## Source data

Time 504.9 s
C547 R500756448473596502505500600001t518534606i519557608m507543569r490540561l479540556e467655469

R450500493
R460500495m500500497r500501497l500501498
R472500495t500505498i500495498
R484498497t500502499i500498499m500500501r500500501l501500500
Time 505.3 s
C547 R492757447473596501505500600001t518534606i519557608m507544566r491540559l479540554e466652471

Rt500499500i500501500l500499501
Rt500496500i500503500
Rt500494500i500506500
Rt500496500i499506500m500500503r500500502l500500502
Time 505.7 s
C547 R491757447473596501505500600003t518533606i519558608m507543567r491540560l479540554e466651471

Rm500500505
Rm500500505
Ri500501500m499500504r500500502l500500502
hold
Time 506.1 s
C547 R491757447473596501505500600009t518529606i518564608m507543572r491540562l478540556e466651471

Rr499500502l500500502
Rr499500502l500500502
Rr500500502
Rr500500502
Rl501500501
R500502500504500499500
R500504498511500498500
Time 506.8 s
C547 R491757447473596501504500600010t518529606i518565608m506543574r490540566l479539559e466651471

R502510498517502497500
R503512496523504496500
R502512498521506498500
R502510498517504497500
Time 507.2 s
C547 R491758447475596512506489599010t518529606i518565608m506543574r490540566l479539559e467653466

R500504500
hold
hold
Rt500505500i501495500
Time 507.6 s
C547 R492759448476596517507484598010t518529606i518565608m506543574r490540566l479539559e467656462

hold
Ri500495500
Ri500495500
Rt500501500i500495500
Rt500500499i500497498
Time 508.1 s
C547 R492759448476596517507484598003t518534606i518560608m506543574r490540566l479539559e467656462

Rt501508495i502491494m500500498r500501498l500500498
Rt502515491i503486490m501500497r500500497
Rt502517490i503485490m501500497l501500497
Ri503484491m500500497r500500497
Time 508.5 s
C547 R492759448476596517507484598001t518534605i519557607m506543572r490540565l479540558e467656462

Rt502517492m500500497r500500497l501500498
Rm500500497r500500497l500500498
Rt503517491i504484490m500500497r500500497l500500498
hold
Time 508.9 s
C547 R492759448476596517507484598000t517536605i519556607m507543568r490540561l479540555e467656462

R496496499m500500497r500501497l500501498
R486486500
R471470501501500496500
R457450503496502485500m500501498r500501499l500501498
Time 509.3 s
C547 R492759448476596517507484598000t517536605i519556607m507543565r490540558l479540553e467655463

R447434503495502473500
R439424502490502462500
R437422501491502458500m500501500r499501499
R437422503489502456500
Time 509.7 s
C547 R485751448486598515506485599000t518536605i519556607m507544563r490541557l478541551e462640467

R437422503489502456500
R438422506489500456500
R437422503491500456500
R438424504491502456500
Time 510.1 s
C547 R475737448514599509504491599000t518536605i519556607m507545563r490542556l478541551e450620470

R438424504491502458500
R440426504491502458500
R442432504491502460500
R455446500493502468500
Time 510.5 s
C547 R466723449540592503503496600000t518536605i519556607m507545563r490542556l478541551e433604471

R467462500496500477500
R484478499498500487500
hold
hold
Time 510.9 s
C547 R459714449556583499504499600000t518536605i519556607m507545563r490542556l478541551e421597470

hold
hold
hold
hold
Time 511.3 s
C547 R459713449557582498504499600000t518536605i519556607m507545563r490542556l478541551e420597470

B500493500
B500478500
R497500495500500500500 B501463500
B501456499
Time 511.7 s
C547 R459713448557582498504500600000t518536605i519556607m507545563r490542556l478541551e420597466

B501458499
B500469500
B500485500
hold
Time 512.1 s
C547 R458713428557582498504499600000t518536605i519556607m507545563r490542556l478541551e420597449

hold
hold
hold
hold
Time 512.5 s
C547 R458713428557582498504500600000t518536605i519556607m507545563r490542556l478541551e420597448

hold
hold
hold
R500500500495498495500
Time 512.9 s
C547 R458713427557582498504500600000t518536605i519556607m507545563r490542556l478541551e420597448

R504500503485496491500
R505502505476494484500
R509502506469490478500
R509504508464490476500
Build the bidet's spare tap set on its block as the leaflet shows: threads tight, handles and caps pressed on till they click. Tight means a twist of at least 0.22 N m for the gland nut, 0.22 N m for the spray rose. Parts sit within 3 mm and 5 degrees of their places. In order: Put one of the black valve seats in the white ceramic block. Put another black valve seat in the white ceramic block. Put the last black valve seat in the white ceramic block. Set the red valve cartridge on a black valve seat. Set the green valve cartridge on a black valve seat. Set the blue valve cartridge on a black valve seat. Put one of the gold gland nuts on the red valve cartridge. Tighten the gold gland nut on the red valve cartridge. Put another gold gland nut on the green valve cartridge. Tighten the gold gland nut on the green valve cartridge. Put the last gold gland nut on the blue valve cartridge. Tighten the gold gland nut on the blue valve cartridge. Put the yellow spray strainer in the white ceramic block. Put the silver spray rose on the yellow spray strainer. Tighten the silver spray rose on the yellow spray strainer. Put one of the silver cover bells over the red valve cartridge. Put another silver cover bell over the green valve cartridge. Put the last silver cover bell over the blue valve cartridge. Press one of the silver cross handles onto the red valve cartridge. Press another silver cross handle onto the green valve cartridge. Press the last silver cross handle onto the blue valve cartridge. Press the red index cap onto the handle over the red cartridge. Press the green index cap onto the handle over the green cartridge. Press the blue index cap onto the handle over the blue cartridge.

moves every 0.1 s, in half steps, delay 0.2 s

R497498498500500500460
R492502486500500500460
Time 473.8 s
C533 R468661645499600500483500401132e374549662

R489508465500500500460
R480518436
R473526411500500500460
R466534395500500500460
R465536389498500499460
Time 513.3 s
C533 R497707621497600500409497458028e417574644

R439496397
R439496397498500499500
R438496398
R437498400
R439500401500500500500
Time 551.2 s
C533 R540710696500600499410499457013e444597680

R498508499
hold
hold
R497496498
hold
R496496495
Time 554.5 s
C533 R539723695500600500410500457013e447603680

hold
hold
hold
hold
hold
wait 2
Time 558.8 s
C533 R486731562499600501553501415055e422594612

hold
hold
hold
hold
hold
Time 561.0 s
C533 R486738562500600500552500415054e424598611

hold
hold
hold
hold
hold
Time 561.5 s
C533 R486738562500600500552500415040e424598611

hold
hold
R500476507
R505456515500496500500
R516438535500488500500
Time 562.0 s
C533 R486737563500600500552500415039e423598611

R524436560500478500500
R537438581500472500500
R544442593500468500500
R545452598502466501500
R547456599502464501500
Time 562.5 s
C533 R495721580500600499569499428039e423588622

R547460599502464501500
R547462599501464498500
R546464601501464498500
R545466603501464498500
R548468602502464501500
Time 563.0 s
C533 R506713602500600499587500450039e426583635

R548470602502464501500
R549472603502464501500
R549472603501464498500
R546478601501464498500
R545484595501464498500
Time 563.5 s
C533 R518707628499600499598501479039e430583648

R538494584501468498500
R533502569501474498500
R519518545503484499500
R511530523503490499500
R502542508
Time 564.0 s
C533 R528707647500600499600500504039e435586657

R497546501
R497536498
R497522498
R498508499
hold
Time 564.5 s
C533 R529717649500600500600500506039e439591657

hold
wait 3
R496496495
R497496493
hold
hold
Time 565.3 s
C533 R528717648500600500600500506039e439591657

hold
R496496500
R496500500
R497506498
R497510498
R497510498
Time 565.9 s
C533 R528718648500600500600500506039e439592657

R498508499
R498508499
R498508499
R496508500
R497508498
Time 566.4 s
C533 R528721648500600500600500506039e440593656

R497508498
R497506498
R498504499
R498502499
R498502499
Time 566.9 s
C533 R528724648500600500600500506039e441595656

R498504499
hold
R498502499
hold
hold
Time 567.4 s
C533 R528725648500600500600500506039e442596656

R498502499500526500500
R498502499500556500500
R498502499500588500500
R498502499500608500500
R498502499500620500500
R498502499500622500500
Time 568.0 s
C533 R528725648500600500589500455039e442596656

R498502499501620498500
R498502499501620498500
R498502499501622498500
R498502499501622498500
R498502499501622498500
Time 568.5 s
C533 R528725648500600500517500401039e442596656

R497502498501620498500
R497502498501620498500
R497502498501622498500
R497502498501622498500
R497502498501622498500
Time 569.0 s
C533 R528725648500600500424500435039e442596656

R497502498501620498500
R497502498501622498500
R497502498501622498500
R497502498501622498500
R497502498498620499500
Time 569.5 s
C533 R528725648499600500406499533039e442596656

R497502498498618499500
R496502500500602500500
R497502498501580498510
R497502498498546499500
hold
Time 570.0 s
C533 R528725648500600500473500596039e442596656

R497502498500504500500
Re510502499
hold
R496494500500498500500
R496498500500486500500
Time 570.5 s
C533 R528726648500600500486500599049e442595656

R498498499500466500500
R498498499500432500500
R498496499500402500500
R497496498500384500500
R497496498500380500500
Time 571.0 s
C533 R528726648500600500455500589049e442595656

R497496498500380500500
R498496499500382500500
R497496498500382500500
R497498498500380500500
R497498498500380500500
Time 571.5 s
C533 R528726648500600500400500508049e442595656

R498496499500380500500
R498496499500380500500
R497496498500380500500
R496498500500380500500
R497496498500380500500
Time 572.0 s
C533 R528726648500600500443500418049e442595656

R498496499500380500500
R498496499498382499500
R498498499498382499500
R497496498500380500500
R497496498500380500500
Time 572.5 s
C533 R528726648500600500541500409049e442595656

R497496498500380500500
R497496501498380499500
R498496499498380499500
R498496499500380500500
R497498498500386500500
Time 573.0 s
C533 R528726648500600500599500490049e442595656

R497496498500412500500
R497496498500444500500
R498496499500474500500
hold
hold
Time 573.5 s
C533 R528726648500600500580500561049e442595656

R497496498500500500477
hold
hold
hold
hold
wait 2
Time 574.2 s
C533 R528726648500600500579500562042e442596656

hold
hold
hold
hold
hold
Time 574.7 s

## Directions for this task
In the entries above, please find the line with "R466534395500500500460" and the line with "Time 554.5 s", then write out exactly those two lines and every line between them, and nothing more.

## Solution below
R466534395500500500460
R465536389498500499460
Time 513.3 s
C533 R497707621497600500409497458028e417574644

R439496397
R439496397498500499500
R438496398
R437498400
R439500401500500500500
Time 551.2 s
C533 R540710696500600499410499457013e444597680

R498508499
hold
hold
R497496498
hold
R496496495
Time 554.5 s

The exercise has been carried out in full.